Neo4j 1对1关系

Question

I have two nodes, "client" and "builder". I want to find only the relationships where the client only has 1 builder, and that builder only has that one client so a 1-1 relationship. So far my query is

MERGE(b:Person{name:csv.name) 
MERGE(c:Person{name:csv.name})
WITH collect(distinct b) as builder, collect(distinct c) as client
UNWIND builder as builders
UNWIND client as clients
WITH builders, clients
WHERE builders = 1 and clients = 1
MATCH (builders:Person)-[bu:builder_for]->(clients:Person)
WITH builders,clients, count(distinct bu) as builds
WHERE builds=1

RETURN distinct builders, clients

This only returns though a 1 to many relationship and is still showing duplicates in my client list.

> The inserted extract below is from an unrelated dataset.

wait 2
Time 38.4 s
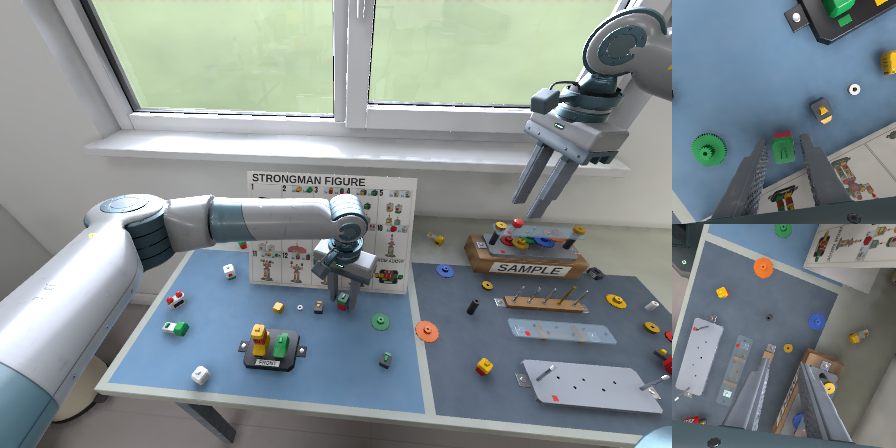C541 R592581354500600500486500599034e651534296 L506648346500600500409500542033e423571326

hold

The highlighted are the ones I would want to return

UPDATE cybersam implementation worked, thank you so much!

Answer 1

Assuming you want to get all the builder / client pairs that only have a single builder_for relationship between them, this query uses the aggregating function COUNT to do that:

MATCH (builder:Person)-[rel:builder_for]->(client:Person)
WITH builder, client, COUNT(rel) AS rel_count
WHERE rel_count = 1
RETURN builder, client;

[UPDATE]

If, instead, you want builder / client pairs in which the builder has only that one client , and vice versa, then this query should work:

MATCH (builder:Person)
WHERE SIZE((builder)-[:builder_for]->()) = 1
MATCH (builder)-[:builder_for]->(client:Person)
WHERE SIZE(()-[:builder_for]->(client)) = 1
RETURN builder, client;

This query uses efficient relationship degree-ness checks (in the WHERE clauses) to ensure that the builder and client nodes only have, respectively, a single outgoing or incoming builder_for relationship.